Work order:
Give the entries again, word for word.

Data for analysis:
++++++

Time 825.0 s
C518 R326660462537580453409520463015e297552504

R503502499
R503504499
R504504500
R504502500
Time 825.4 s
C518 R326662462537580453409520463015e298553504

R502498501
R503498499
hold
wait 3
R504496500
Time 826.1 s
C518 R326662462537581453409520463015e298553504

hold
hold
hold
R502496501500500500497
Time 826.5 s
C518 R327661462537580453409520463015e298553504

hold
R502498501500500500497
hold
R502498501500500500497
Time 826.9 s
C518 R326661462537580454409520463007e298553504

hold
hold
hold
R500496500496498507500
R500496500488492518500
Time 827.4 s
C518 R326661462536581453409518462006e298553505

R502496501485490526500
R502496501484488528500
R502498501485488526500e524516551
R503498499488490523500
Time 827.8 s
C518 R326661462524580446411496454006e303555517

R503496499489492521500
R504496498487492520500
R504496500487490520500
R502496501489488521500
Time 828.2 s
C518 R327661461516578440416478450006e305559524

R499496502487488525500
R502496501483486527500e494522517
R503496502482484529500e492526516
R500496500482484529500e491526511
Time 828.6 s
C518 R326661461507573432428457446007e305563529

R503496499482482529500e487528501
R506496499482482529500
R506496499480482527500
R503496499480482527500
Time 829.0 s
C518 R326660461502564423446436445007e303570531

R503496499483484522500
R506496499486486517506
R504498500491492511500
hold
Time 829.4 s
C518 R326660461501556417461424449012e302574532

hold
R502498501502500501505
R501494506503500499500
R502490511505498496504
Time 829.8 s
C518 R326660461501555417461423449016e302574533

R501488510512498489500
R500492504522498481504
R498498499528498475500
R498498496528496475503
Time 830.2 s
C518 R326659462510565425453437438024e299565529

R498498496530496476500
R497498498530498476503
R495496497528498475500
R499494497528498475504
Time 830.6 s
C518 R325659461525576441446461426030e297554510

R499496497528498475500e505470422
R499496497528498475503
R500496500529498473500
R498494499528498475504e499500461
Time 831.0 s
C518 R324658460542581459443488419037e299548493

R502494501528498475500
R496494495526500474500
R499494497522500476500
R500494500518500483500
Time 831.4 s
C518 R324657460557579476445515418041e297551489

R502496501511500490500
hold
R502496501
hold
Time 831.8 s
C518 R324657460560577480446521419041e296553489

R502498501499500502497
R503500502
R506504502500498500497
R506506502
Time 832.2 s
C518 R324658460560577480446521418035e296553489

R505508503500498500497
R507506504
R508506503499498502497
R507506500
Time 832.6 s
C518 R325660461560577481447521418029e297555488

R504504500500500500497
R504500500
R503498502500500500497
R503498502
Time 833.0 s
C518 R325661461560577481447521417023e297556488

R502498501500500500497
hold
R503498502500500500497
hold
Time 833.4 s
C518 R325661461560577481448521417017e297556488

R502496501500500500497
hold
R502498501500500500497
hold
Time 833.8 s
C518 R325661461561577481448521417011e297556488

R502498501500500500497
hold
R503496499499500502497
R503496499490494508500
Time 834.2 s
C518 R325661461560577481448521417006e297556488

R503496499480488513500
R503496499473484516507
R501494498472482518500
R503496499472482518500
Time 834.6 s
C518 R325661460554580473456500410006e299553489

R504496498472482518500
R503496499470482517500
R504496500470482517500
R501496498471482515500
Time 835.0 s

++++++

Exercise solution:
Time 825.0 s
C518 R326660462537580453409520463015e297552504

R503502499
R503504499
R504504500
R504502500
Time 825.4 s
C518 R326662462537580453409520463015e298553504

R502498501
R503498499
hold
wait 3
R504496500
Time 826.1 s
C518 R326662462537581453409520463015e298553504

hold
hold
hold
R502496501500500500497
Time 826.5 s
C518 R327661462537580453409520463015e298553504

hold
R502498501500500500497
hold
R502498501500500500497
Time 826.9 s
C518 R326661462537580454409520463007e298553504

hold
hold
hold
R500496500496498507500
R500496500488492518500
Time 827.4 s
C518 R326661462536581453409518462006e298553505

R502496501485490526500
R502496501484488528500
R502498501485488526500e524516551
R503498499488490523500
Time 827.8 s
C518 R326661462524580446411496454006e303555517

R503496499489492521500
R504496498487492520500
R504496500487490520500
R502496501489488521500
Time 828.2 s
C518 R327661461516578440416478450006e305559524

R499496502487488525500
R502496501483486527500e494522517
R503496502482484529500e492526516
R500496500482484529500e491526511
Time 828.6 s
C518 R326661461507573432428457446007e305563529

R503496499482482529500e487528501
R506496499482482529500
R506496499480482527500
R503496499480482527500
Time 829.0 s
C518 R326660461502564423446436445007e303570531

R503496499483484522500
R506496499486486517506
R504498500491492511500
hold
Time 829.4 s
C518 R326660461501556417461424449012e302574532

hold
R502498501502500501505
R501494506503500499500
R502490511505498496504
Time 829.8 s
C518 R326660461501555417461423449016e302574533

R501488510512498489500
R500492504522498481504
R498498499528498475500
R498498496528496475503
Time 830.2 s
C518 R326659462510565425453437438024e299565529

R498498496530496476500
R497498498530498476503
R495496497528498475500
R499494497528498475504
Time 830.6 s
C518 R325659461525576441446461426030e297554510

R499496497528498475500e505470422
R499496497528498475503
R500496500529498473500
R498494499528498475504e499500461
Time 831.0 s
C518 R324658460542581459443488419037e299548493

R502494501528498475500
R496494495526500474500
R499494497522500476500
R500494500518500483500
Time 831.4 s
C518 R324657460557579476445515418041e297551489

R502496501511500490500
hold
R502496501
hold
Time 831.8 s
C518 R324657460560577480446521419041e296553489

R502498501499500502497
R503500502
R506504502500498500497
R506506502
Time 832.2 s
C518 R324658460560577480446521418035e296553489

R505508503500498500497
R507506504
R508506503499498502497
R507506500
Time 832.6 s
C518 R325660461560577481447521418029e297555488

R504504500500500500497
R504500500
R503498502500500500497
R503498502
Time 833.0 s
C518 R325661461560577481447521417023e297556488

R502498501500500500497
hold
R503498502500500500497
hold
Time 833.4 s
C518 R325661461560577481448521417017e297556488

R502496501500500500497
hold
R502498501500500500497
hold
Time 833.8 s
C518 R325661461561577481448521417011e297556488

R502498501500500500497
hold
R503496499499500502497
R503496499490494508500
Time 834.2 s
C518 R325661461560577481448521417006e297556488

R503496499480488513500
R503496499473484516507
R501494498472482518500
R503496499472482518500
Time 834.6 s
C518 R325661460554580473456500410006e299553489

R504496498472482518500
R503496499470482517500
R504496500470482517500
R501496498471482515500
Time 835.0 s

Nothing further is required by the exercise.